Chez le groupe Bergon, des collectes continues ont été mises en place pour les EVPP et les EPI sur différents dépôts de l’entreprise. La collecte de PPNU et d’emballages d’engrais se fait, elle, sur rendez-vous. L’enlèvement des PPNU est possible contre rétribution, avec devis préalable. “Nous avons mis en place des collectes continues sur certains flux, parce que l’on sait que c’est plus pratique pour les agriculteurs. Participer à la démarche de valorisation d’A.D.I. Valor est une évidence pour Bergon.
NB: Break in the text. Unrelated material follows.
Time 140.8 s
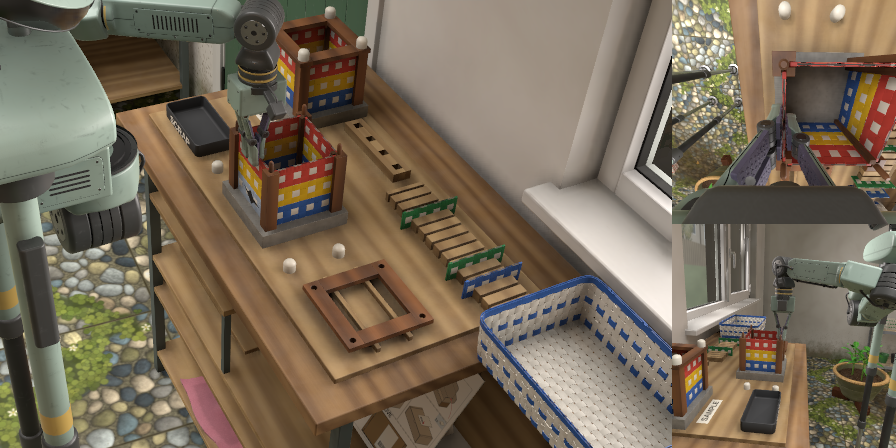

En tant que distributeur agréé de produits phytopharmaceutiques, nous avons une responsabilité à assumer”, expose Nicolas Martel, directeur commercial de Bergon, avant de souligner le caractère partagé de cette responsabilité : “La démarche s’appuie sur les engagements de chacun : l’agriculteur doit respecter les consignes de collecte et amener les déchets concernés chez le distributeur ; le distributeur est tenu d’organiser la collecte dans les règles, et de fournir à l’agriculteur un justificatif ; enfin, A.D.I.Valor récupère les déchets collectés et organise leur traitement et leur valorisation”, rappelle-t-il.
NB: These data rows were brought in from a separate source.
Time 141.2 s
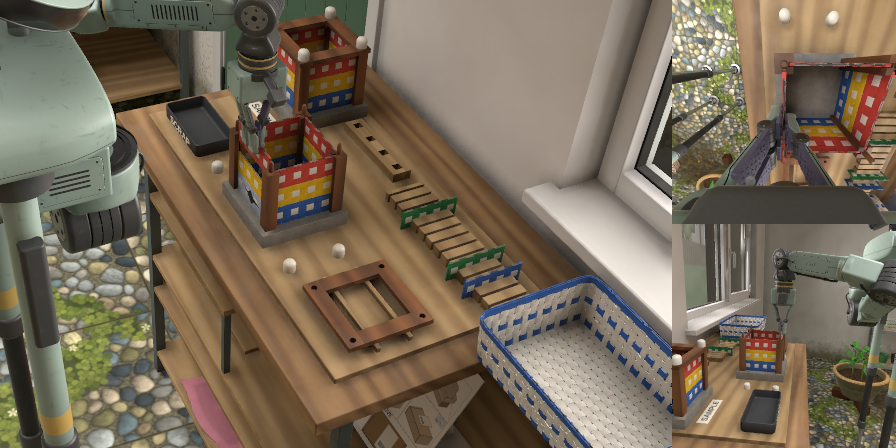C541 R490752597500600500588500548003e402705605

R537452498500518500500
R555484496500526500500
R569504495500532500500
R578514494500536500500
Le distributeur reçoit, en contrepartie, un soutien financier d’A.D.I.Valor, en fonction du tonnage collecté. “Une contribution minime”, juge Nicolas Martel. “La collecte nécessite de l’espace, un équipement adapté, du temps et de la formation pour nos magasiniers. Tout cela a un coût, et ce que nous percevons ne suffit pas à couvrir les frais engagés”, témoigne-t-il. Des collectes systématiques, directement chez les détenteurs, lui paraissent donc hors de portée. “C’est grâce aux efforts partagés de la profession agricole et de la distribution que notre filière est une des mieux organisée en matière de gestion des déchets”, soutient-il.

Pour les représentants agricoles, il est finalement indispensable de renforcer l’information et la communication sur le traitement des déchets inertes issus des exploitations agricoles, les différents flux et les règles de collecte. “Il y a encore trop de méconnaissance. Les agriculteurs trient leurs déchets, font face à des obligations légales et des contraintes réglementaires multiples, et cherchent toujours à s’améliorer. Il est donc important de pouvoir les informer clairement de ce qui est fait et de ce qu’il convient de faire”, souligne Sylvain Audemard. 

La Chambre d’agriculture prévoit notamment de communiquer sur les différents flux de déchets inertes et les règles d’apport. Les formations au Certiphyto apparaissent, par ailleurs, comme un vecteur efficace de diffusion des supports de communication d’A.D.I.Valor.